不怕怀才不遇,就怕本领不够。倘若真是骐骥,即便没有遇上伯乐,也能在别的领域、其它赛道跑出自己的精彩。
为了让淳于髡向齐王推荐自己,战国时的纵横家苏代讲了这么一则故事——
有个人在集市上卖马,连续三日无人问津。于是,他找到伯乐,说:“希望您去一趟集市,看看我的马,并在离开之时回望几眼。我愿意付您一天费用。”伯乐照着做了,马很快就卖了出去,而且价格涨了10倍。
苏代的用意明显,他希望淳于髡做伯乐,“顾盼增其倍价”。苏代成功了。
对苏代所讲的故事,明代李贽进行了引申和议论:苍蝇之飞不过十步,附在骏马尾巴上,可腾千里之路;可即便一去千里,苍蝇仍然是苍蝇。李贽说:“是故宁可不遇伯乐,不可以不是骐骥。是骐骥,不论价矣。”
“宁可不遇伯乐,不可以不是骐骥。”这种思想,比当今很多人所想的要深刻得多、务实得多。现在,有些人总是“恨伯乐太少”,这是一种责人的心态。把“被伯乐发现”看得太重,一旦没有遇上伯乐、遇上机会,不是置气怄气,就是破罐子破摔。“不可以不是骐骥”是一种责己的心态,一切勿论,先把自己修炼成千里马、栋梁材。这种积极心态,人人应该有,为政者则必须有。
蝇随骥尾之事,史书记载颇多。不仁而无才者窃居高位,丑态是藏不住的。唐朝时,卢怀慎与姚崇同为相。一次,姚崇因儿子去世,告假10天,政事落在了卢怀慎身上。孰料,卢怀慎才学不足,“政事委积不能决”,时人称之为“伴食宰相”。宋代王珪也一样,他当宰相毫无建树,“唯上殿进呈,云取圣旨;上可否讫,云领圣旨;退谕禀事者,云已得圣旨”,因而落了个“三旨宰相”的称呼。

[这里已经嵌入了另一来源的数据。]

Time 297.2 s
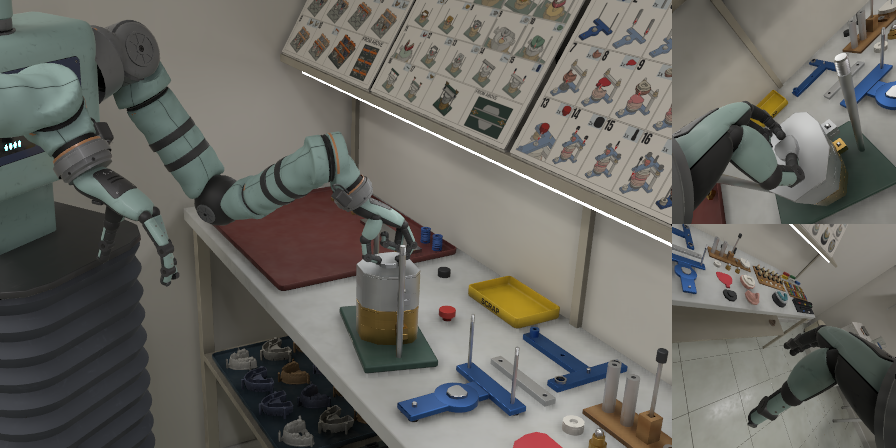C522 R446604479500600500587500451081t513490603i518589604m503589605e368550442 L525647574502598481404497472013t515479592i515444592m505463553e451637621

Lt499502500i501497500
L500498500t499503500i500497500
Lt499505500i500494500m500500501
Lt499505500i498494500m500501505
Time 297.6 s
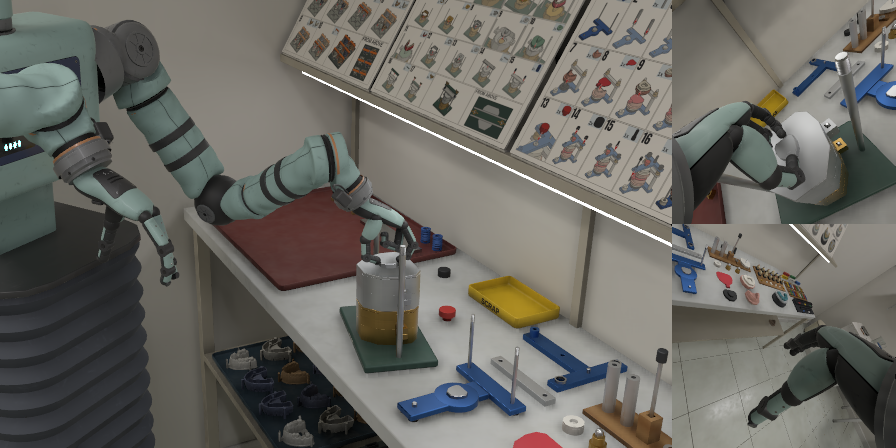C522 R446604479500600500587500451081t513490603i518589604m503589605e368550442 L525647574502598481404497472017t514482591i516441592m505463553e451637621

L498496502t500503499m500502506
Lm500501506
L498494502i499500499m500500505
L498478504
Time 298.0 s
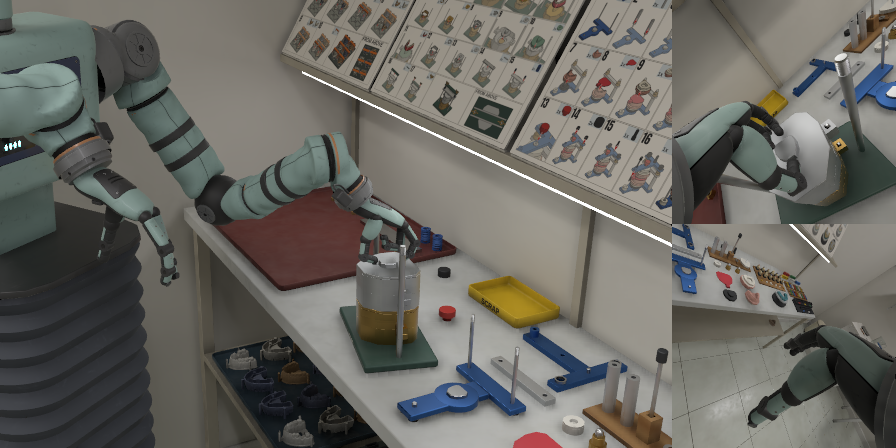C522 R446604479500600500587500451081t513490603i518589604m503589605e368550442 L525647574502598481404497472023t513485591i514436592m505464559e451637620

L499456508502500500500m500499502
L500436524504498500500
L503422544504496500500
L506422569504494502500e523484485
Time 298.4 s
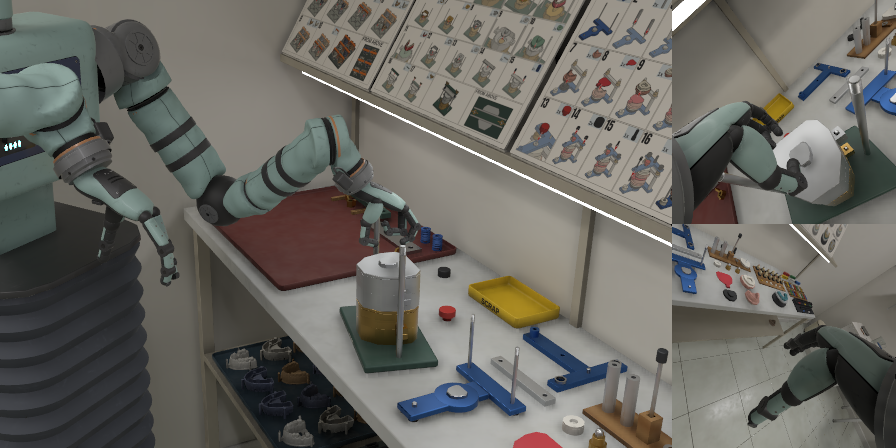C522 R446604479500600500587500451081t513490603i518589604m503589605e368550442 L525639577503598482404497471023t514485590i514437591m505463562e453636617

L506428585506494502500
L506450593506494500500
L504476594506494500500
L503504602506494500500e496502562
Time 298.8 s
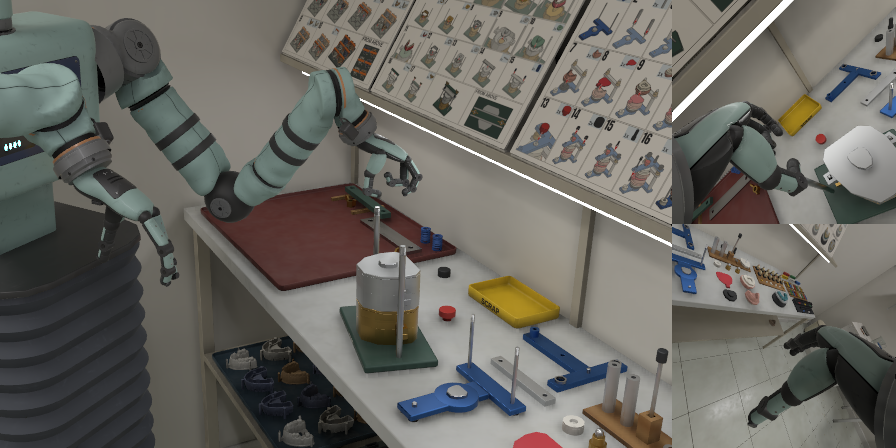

无德无能的官员,或曾借得一阵春风“扶摇直上”,却是国之庸蠹。顺治帝在《旷官论》中,把这些官员划分为四种类型:“怠弛便己型”,即食国厚禄、贪图安逸、无意建功者;“庸鄙诿众型”,即碌碌无为、推诿责任、因循守旧者;“邪曲背公型”,即不务正业、敷衍塞责、借权谋私者;“恣傲肆志型”,即自高自夸、倨傲骄狂、我行我素者。
鸠集凤池易害事。明代思想家吕坤认为,庸官“受一命之寄, 便是旷一命之官; 在一日之职, 便是废一日之业”,他们除了贪位窃禄,国一无所赖、民一无所裨。顺治帝也说,旷官“以之治事,则多败事;以之图功,则鲜成功”。这就是历代兴业之主都极力摒弃德不配位、才不服众之人的原因。
“疾风知劲草,板荡识诚臣。”在复杂险难环境下,盗声窃位、伪学欺世的碌碌庸人是经不住考验的,唯有真才实学、为国为民的栋梁之材方能稳住阵脚。“土木堡之变”后,明英宗被瓦剌俘获。当时,京师只剩疲卒不到10万,人心惶惶,建议南迁的声音不绝于耳。主持兵部的于谦排众议、拒南迁、诛阉党,身先士卒,力捍京师,使江山社稷转危为安。于谦负颖异之才、蓄经纶之识,当国家之多难,保社稷以无虞,明朝没有成为“南宋第二”,他是有极大贡献的。
制度会说“不”,庸官旷官就难以混迹。宋代王安石曾提出“建考绩之法”,以便智能才力之士可以发挥其才智,而不用担心事不终、功不就;偷惰苟且之人顾虑羞辱在后不敢不奋勉,无能之人只能辞避而去。为提高官员队伍能力,北魏孝武帝更是亲自考核百官,淘汰大批尸位素餐、滥竽充数的庸官,此举保障了其汉化政策的顺利实施。
不怕怀才不遇,就怕本领不够。倘若真是骐骥,即便没有遇上伯乐,也能在别的领域、其它赛道跑出自己的精彩。这就叫“东边不亮西边亮”。如果只是骥尾附蝇,扑腾得再欢,也是无用。